In fact, this yields a periodic sound with period 100 samples, and at a sample rate of 44100 cycles / second, this has a frequency of 441hz (which is very close to the 440hz concert A we've been listening to). We saw im class that when we decrease the number by which we're dividing to get the remaider, the period decreases (the waves get closer together), and the pitch goes up. Conversely, when the number goes up and the period goes up, the frequency also goes down.
np.mod(np.arange(50), 5)
array([0, 1, 2, 3, 4, 0, 1, 2, 3, 4, 0, 1, 2, 3, 4, 0, 1, 2, 3, 4, 0, 1, 2, 3, 4, 0, 1, 2, 3, 4, 0, 1, 2, 3, 4, 0, 1, 2, 3, 4, 0, 1, 2, 3, 4, 0, 1, 2, 3, 4])
# Show sawtooth wave
fs = 44100
t = np.arange(fs)
x = np.mod(t, 100)
plt.plot(x[0:1000])
ipd.Audio(x, rate=fs)
We now start to use the fact that multiple sounds can play directly on top of each other to simulate echoes. We start by manually slicing out part of the "happy birthday" sound and playing it back slightly later. This leads to the echo effect
fs, x = wavfile.read("happybirthday.wav")
ipd.Audio(x, rate=fs)
y = np.array(x) # Copy over x
delay = int(fs/4)
y[delay::] = y[delay::] + y[0:-delay]
ipd.Audio(y, rate=fs)
However, it can get quite tedious to add more echoes if we have to keep doing these slices. Instead, there's an operation called convolution which can accomplish this for us. Basically, convolution is an echo simulator. Given an array x that contains a sound and an array h which contains how much echo is coming back at any particular time, the convolution of x and h will properly superimpose the echoes of x according to h. The animation below shows this process
So let's now create an echo signal h that has a pulse every 6000 samples, and we will "convolve" (take the convolution) of that with x. In the result, we will now hear many echoes of "happy birthday" on top of each other. In the code below, try messing with the slice when constructing h to try different numbers and spacings of the pulses
h = np.zeros(fs)
## Impulse response that we create by
## setting every 6000th sample to 1
h[0::4000] = 1
plt.plot(h)
plt.title("h (Echo signal)")
y = np.convolve(x, h)
ipd.Audio(y, rate=fs)
There's an interesting minor variation we can do of this if we convolve with a signal that has ones everywhere. This can be viewed as a kind of averaging over time, and it has the effect of a "lowpass filter," or deadening the sound a bit.

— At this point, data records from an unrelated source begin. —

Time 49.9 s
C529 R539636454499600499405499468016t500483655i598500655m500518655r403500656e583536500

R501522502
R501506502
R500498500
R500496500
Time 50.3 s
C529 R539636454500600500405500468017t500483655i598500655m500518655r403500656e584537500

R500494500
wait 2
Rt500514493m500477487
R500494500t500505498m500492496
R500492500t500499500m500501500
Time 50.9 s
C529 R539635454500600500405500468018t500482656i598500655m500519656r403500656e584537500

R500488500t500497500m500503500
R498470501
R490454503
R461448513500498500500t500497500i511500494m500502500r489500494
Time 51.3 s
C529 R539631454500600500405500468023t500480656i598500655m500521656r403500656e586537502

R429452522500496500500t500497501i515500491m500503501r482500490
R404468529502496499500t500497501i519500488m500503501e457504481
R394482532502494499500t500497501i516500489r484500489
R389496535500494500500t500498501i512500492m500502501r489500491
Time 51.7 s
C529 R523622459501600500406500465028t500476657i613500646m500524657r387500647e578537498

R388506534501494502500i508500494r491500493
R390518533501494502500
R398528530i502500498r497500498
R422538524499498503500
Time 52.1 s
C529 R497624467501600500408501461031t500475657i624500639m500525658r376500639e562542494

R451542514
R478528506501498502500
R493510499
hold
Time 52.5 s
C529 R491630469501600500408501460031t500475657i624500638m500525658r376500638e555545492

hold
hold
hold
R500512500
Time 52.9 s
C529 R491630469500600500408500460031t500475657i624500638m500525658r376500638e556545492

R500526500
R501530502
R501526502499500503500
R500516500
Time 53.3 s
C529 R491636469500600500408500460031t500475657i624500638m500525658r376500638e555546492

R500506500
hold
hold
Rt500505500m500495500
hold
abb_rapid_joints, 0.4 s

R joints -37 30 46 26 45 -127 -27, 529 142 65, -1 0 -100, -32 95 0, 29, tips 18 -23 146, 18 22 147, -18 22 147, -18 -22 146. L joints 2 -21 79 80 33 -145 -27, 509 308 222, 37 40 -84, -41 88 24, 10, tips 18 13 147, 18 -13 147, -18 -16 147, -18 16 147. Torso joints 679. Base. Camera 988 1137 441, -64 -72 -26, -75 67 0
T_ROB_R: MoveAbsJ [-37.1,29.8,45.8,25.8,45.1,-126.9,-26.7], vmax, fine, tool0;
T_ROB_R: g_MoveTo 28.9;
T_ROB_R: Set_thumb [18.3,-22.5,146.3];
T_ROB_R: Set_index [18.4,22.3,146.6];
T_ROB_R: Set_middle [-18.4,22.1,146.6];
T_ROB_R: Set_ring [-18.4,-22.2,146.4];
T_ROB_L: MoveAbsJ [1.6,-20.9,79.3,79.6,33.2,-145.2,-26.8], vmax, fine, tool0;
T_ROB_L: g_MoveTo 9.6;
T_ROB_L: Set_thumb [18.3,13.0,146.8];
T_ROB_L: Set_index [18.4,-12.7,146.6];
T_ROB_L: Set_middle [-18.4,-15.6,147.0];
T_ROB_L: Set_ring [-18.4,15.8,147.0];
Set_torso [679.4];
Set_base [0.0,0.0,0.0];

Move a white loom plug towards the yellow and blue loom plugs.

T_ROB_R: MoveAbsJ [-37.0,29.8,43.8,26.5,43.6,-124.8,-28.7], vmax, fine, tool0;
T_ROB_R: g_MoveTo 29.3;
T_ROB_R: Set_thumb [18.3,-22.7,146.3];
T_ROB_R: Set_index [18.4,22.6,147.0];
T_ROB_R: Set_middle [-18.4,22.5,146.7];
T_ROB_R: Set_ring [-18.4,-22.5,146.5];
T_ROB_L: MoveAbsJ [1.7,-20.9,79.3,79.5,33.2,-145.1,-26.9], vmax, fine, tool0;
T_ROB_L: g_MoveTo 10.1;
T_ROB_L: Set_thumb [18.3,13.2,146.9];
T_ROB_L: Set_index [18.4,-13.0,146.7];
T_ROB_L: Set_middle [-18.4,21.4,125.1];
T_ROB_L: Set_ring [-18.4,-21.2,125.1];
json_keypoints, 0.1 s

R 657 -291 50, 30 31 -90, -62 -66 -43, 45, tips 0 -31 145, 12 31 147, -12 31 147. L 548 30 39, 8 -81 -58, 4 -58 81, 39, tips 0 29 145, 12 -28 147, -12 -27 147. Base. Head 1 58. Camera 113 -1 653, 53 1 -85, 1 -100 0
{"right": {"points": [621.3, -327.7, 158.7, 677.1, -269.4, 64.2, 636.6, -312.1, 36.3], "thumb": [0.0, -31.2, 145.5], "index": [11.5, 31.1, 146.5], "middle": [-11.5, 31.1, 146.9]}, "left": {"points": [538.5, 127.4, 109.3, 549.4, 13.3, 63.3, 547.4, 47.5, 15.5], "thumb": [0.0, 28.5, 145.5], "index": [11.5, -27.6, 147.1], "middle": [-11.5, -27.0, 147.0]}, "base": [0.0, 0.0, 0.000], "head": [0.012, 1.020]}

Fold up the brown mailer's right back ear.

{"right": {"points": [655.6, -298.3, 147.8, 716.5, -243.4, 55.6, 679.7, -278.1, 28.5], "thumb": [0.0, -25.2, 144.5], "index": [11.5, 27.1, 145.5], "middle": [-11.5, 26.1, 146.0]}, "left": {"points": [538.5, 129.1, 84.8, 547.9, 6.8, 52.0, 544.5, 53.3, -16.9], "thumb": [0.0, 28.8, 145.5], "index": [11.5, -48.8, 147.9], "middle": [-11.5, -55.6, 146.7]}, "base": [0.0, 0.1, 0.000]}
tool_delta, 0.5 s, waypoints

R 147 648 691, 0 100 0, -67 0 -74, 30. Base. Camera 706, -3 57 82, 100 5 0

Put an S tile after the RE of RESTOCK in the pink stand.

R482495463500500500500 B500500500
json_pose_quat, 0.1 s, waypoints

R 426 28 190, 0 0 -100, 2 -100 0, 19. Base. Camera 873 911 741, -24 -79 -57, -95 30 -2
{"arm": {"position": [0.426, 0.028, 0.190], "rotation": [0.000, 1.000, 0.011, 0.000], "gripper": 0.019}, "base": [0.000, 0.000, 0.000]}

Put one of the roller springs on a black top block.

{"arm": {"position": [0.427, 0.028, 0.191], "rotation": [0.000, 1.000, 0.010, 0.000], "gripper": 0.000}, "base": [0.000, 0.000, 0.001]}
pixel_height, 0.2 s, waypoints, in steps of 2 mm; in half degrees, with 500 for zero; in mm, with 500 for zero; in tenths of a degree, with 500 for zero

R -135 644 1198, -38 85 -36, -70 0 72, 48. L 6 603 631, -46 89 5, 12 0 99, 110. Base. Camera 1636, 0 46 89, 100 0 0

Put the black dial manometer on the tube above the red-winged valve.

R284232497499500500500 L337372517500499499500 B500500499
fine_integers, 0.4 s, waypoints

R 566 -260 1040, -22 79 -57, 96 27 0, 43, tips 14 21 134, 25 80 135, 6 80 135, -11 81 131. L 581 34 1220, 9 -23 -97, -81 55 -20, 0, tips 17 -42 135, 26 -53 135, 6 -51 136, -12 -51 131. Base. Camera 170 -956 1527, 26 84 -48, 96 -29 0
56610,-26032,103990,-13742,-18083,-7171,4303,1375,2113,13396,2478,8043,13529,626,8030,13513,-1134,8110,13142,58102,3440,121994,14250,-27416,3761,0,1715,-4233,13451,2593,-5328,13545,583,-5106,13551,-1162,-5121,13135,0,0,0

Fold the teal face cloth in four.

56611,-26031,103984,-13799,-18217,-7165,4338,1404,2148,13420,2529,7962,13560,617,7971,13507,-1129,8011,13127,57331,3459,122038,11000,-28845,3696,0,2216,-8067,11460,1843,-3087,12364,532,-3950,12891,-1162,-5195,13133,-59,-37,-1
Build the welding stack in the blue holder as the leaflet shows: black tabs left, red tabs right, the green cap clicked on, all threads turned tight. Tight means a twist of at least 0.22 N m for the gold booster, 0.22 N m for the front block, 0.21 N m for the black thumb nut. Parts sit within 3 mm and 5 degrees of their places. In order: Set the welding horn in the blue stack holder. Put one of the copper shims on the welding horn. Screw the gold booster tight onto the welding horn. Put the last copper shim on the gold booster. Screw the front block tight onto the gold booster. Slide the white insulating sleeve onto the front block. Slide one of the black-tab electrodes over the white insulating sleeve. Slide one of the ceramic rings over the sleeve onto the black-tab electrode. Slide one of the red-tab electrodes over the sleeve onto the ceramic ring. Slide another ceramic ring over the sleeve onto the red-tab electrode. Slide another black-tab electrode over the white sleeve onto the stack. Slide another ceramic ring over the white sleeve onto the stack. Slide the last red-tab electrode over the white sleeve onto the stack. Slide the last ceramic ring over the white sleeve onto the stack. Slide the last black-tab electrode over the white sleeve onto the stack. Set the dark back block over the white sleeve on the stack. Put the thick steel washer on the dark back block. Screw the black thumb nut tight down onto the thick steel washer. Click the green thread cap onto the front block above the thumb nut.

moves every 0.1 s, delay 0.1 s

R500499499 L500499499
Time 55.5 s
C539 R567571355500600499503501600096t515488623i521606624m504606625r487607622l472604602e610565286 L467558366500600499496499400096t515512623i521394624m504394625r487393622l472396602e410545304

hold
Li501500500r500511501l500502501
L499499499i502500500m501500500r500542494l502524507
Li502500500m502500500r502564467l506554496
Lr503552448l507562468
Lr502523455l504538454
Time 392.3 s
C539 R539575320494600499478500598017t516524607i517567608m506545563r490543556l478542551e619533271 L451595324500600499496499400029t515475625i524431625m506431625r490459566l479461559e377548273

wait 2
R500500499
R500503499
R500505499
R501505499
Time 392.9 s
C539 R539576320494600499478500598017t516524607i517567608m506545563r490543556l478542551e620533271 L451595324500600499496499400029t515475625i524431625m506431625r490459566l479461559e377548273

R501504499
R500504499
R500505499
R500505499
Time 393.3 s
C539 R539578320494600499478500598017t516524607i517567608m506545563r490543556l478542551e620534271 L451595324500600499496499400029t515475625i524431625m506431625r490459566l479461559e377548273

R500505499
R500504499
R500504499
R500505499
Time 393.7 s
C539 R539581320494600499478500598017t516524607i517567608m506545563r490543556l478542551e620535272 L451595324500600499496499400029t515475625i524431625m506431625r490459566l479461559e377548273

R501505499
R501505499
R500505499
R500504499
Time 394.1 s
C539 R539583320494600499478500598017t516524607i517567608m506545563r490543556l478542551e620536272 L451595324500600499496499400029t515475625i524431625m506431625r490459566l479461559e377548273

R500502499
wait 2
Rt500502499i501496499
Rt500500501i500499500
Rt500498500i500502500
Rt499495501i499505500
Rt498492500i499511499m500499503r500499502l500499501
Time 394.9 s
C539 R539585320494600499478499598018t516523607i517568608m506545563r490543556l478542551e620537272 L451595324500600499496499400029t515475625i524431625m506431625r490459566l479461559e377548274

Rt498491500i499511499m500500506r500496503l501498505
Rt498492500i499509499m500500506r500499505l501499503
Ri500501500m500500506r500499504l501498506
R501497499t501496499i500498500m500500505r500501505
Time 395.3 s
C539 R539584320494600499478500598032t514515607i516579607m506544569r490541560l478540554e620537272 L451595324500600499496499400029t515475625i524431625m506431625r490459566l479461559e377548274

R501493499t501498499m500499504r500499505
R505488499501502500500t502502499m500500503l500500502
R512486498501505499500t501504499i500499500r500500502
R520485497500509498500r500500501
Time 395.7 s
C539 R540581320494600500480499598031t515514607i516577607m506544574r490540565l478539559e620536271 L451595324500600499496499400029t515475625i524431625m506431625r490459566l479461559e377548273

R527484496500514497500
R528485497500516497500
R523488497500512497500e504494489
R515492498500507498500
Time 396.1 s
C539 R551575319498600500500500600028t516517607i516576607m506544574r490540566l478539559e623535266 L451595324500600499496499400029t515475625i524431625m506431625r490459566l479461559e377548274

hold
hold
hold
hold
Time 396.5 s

## Show basic lowpass filter
h = np.ones(4000)
y = np.convolve(x, h, 'valid')
ipd.Audio(y, rate=fs)
The h we made above with a periodic "pulse train" with equal lengths between pulses is a case of what's known of as a "comb filter" (since the echo signal looks like a comb), and it has some remarkable properties. To get an idea of its capabilities, we start with an array in which every element is drawn from a Gaussian random distribution, which sounds just like "static"
fs = 44100
x = np.random.randn(fs*3)
plt.plot(x[0:1000])
ipd.Audio(x, rate=fs)
fs = 44100
x = np.random.randn(fs*3)
h = np.ones(1000)
y = np.convolve(x, h)
plt.plot(y[0:1000])
ipd.Audio(y, rate=fs)
Amazingly, when we then take this completely random signal and use convolution to simulate its echoes taking place every 100 samples, we get our concert A again! And the more echoes we add, the clearer the A sound becomes (you can change this by changing the length of h, which will influence how many evenly spaced echoes with 100 samples in between them can be placed there). Even when plotting 500 samples pulled out of the signal, the periodicity becomes visible. So comb filters are able to "shape noise" into a particular pitch that sounds quite ritch compared to a pure sinusoid
fs = 44100
x = np.random.randn(fs)
h = np.zeros(fs)
h[0::75] = 1 ## Impulse response
y = np.convolve(x, h)
plt.subplot(2, 1, 1)
plt.plot(h[0:1000])
plt.subplot(2, 1, 2)
plt.plot(y[fs:fs+500])
ipd.Audio(y, rate=fs)
We're now going to use a tool that shows a different view of our audio by showing us the frequency content of the audio. We will generate plots that show us how strong different sinusoids are in our signal. This is also known as a "Fourier Magnitude" plot. Run the block below to initialize a function which does this
def plot_fourier_mag(x, fs):
"""
Given audio samples and the sample rate, plot
the magnitude of the Fourier transform of x with
the appropriate frequency labels
Parameters
----------
x: ndarray(N)
The audio samples
fs: int
The sample rate in hz
"""
xft = np.abs(np.fft.fft(x))
freqs = np.fft.fftfreq(len(x), 1/fs)
plt.plot(freqs[freqs > 0], xft[freqs > 0])
plt.xlabel("Frequency")
plt.ylabel("Magnitude")
return xft
Now, we add three sinusoids together to create a major triad chord, and we see that there are three peaks in the Fourier magnitude plot corresponding to these three frequencies
## TODO: Add another frequency,
t = np.arange(fs)
freq = 440
fs = 44100
seconds = 1
freq2 = 440*2**(7/12)
freq3 = 440*2**(4/12)
# Generate array with seconds*sample_rate steps, ranging between 0 and seconds
t = np.linspace(0, seconds, seconds * fs, False)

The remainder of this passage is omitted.